In contrast, the state court must dismiss the suits against NanoPloy, and if plaintiffs then sue NanoPloy in federal court, the company can raise the government contractor defense even though HippoChem is a nonfederal customer. This makes it highly likely that all suits against NanoPloy will be dismissed before trial. However, a trial might be necessary to determine whether NanoPloy acted in accordance with the SAFETY Act and its associated regulations when it obtained DHS certification.

In other words, a plaintiff may persuade a federal court that it has sufficient evidence of NanoPloy misconduct to deny it the government contractor defense or to warrant a trial to decide that issue.

In either event, the only evidence the plaintiff is permitted to introduce is of fraud or willful misconduct by Nano-Ploy in its submission of information to DHS. Ironically, if NanoPloy acted properly and reported no defects to DHS, but later discovered defects in its technology, the regulations do not currently require NanoPloy to warn its customers or DHS of those defects.

Even if the federal court determines that NanoPloy is not entitled to the government contractor defense, NanoPloy retains formidable protections conferred by DHS's QATT:

No product liability suits can be filed against NanoPloy in state courts; they must all be brought in federal district courts.

Claims against NanoPloy for punitive damages should be dismissed.

Claims against NanoPloy for prejudgment interest should be dismissed.
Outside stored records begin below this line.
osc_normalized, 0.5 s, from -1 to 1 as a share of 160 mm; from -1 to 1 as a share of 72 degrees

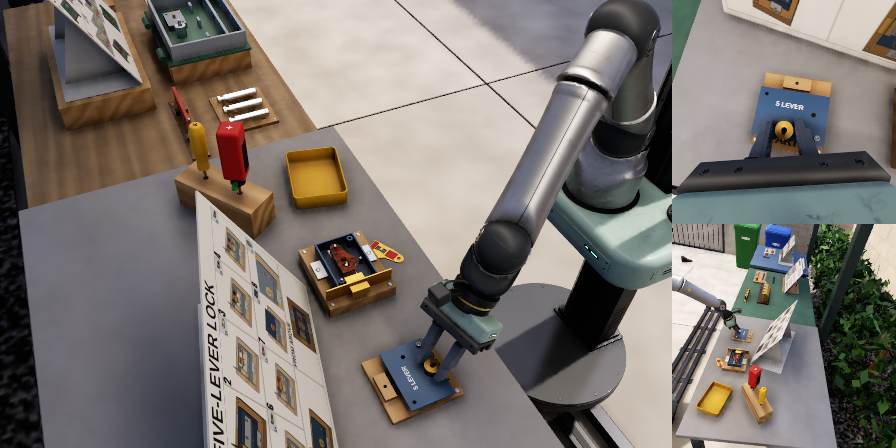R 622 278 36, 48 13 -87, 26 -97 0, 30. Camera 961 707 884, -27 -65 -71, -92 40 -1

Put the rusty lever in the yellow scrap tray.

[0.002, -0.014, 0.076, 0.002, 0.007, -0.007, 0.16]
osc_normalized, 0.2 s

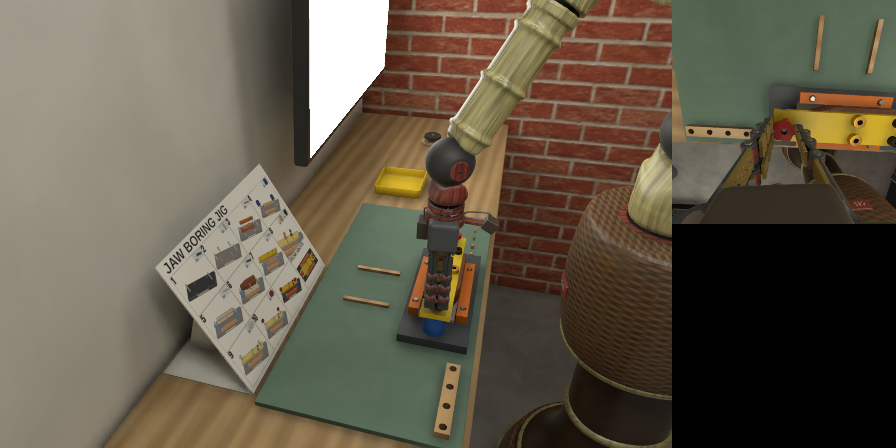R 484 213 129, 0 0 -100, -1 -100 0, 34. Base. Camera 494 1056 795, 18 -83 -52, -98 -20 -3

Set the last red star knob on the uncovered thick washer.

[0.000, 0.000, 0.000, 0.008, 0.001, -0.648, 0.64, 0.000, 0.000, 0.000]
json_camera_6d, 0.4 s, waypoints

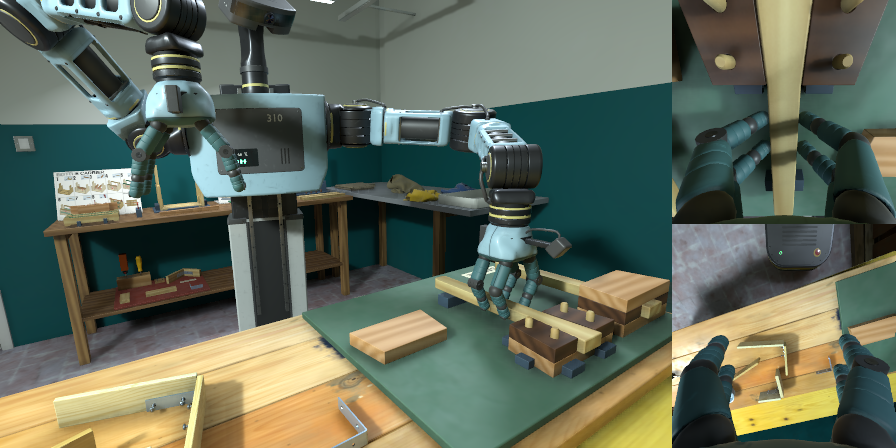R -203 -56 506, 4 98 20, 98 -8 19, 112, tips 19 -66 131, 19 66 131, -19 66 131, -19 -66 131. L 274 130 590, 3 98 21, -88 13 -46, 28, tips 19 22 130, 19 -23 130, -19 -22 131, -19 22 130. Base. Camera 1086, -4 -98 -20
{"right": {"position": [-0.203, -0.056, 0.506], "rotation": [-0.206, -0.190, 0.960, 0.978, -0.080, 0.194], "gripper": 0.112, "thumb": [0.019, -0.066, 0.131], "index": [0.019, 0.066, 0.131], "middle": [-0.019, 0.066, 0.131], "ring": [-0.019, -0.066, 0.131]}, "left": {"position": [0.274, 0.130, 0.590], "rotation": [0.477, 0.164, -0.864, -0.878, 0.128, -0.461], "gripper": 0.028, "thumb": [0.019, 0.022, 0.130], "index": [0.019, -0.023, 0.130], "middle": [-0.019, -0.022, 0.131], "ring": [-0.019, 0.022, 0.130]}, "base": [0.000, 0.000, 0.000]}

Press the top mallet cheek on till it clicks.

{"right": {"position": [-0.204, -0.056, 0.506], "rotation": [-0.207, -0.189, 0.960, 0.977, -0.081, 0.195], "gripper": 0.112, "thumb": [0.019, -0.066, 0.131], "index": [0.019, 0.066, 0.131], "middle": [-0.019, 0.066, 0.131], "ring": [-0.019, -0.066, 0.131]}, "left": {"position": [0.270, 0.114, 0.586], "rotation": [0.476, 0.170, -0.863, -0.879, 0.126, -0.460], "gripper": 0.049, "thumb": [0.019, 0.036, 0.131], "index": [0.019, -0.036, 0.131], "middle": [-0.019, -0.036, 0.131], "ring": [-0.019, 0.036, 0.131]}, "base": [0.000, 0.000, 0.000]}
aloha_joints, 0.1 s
This is interest on the final damage award that is given to compensate victims for the long wait to obtain an enforceable judgment, often for an injury suffered years earlier.
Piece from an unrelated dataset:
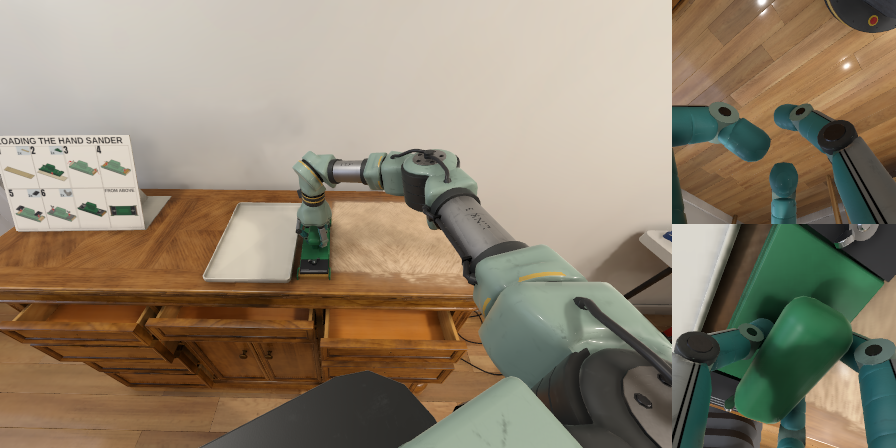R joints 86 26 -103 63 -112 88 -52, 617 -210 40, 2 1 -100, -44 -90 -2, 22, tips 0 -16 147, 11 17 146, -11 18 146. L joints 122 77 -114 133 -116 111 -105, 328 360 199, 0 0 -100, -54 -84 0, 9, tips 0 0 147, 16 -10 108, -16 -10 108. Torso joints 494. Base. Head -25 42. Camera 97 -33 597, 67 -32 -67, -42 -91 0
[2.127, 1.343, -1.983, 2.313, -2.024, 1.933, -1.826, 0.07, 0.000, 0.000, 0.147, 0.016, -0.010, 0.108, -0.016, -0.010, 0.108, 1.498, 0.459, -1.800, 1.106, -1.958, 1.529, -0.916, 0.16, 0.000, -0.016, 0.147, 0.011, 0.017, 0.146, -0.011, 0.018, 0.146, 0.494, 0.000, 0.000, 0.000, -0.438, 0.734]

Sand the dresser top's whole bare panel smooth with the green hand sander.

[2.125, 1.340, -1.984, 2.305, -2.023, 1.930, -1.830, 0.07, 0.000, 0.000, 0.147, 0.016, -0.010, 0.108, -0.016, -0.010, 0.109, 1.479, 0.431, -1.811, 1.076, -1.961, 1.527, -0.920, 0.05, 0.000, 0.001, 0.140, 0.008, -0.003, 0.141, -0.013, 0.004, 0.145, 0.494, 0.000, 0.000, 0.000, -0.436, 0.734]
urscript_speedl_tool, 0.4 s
Claims for noneconomic damages, such as emotional pain and suffering. are barred unless the person has been physically injured, and even then the recoverable damages are limited to an amount directly proportional to the percentage of NanoPloy's responsibility.

Damages awarded cannot exceed the amount of the insurance that DHS required NanoPloy to obtain.

Claims against Hippo- Chem, to the extent they relate to NanoPloy's product, should be dismissed, because suits under the Act can be brought against only the seller.

Although HippoChem cannot be sued for harm attributable to NanoPloy's QATT and approved product, it remains to be seen if it could be sued for harm attributable to PentaG's technology, because PentaG did not seek the Act's protections. That is one good reason why customers may prefer to buy an approved product­it protects them (as well as the seller) from lawsuits because of an act of terrorism.

The SAFETY Act applies equally to U.S. and non-U.S. companies. Most overseas companies, and even many U.S. companies, are unaware of the Act, its protections, or its expansive scope, which includes services, software, and other forms of intellectual property, though they, too, could qualify for the Act's unique protections.

A few prudent steps will help a company qualify its products:

Carefully test and analyze your technology's capabilities, address defects forthrightly, and do not underestimate how broadly DHS will interpret what qualifies as an "antiterrorist technolog y."

Regularly check DHS's Web site (, where DHS may issue and revise safety and effectiveness standards for antiterrorism technologies.

Consult with your lawyer to avert avoidable errors in filing the applications and to comply with the regulations' requirements for retaining QATT designation and its protections.

Before filing an application, ask DHS for a nonbinding, advisory opinion as to whether your technology's chances of qualifying for the Act's protections are "promising," "uncertain," or "doubtful."